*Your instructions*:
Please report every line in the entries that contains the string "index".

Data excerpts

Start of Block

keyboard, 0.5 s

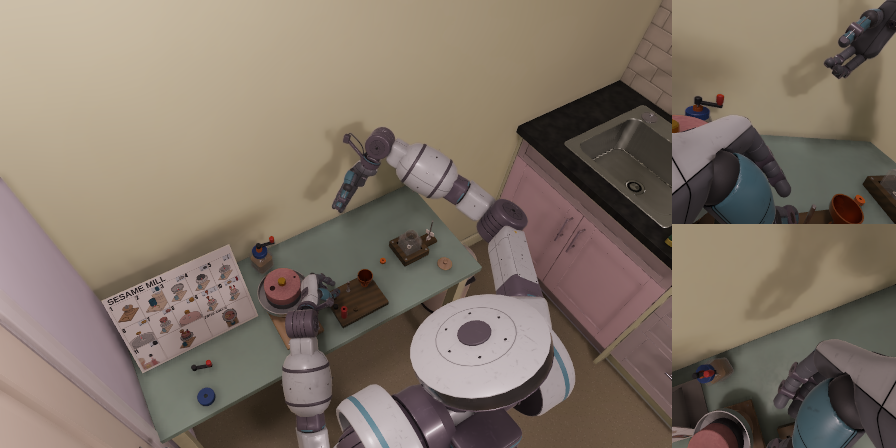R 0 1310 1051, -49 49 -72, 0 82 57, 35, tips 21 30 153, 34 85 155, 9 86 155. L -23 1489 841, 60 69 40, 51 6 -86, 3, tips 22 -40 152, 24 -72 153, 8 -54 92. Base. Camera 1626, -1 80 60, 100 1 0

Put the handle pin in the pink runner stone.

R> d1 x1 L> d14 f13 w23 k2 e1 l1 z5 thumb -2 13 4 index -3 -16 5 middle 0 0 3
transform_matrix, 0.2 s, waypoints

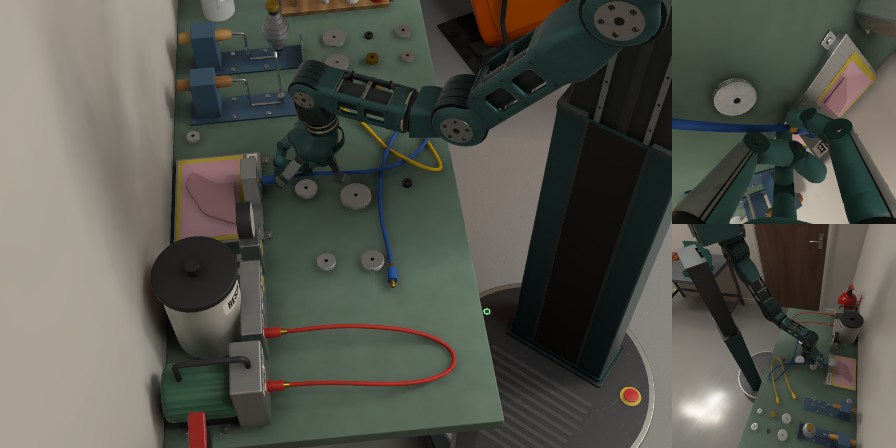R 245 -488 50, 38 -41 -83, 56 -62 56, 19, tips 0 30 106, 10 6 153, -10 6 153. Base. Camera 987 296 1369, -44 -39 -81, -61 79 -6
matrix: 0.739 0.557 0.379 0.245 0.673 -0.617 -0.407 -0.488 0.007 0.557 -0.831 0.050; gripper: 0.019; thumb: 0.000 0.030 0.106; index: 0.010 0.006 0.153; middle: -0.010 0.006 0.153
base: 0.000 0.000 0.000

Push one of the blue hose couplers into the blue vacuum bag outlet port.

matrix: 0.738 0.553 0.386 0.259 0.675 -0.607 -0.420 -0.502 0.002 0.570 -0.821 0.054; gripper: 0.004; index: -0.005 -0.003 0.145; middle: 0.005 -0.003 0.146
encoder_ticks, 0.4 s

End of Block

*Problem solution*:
R> d1 x1 L> d14 f13 w23 k2 e1 l1 z5 thumb -2 13 4 index -3 -16 5 middle 0 0 3
matrix: 0.739 0.557 0.379 0.245 0.673 -0.617 -0.407 -0.488 0.007 0.557 -0.831 0.050; gripper: 0.019; thumb: 0.000 0.030 0.106; index: 0.010 0.006 0.153; middle: -0.010 0.006 0.153
matrix: 0.738 0.553 0.386 0.259 0.675 -0.607 -0.420 -0.502 0.002 0.570 -0.821 0.054; gripper: 0.004; index: -0.005 -0.003 0.145; middle: 0.005 -0.003 0.146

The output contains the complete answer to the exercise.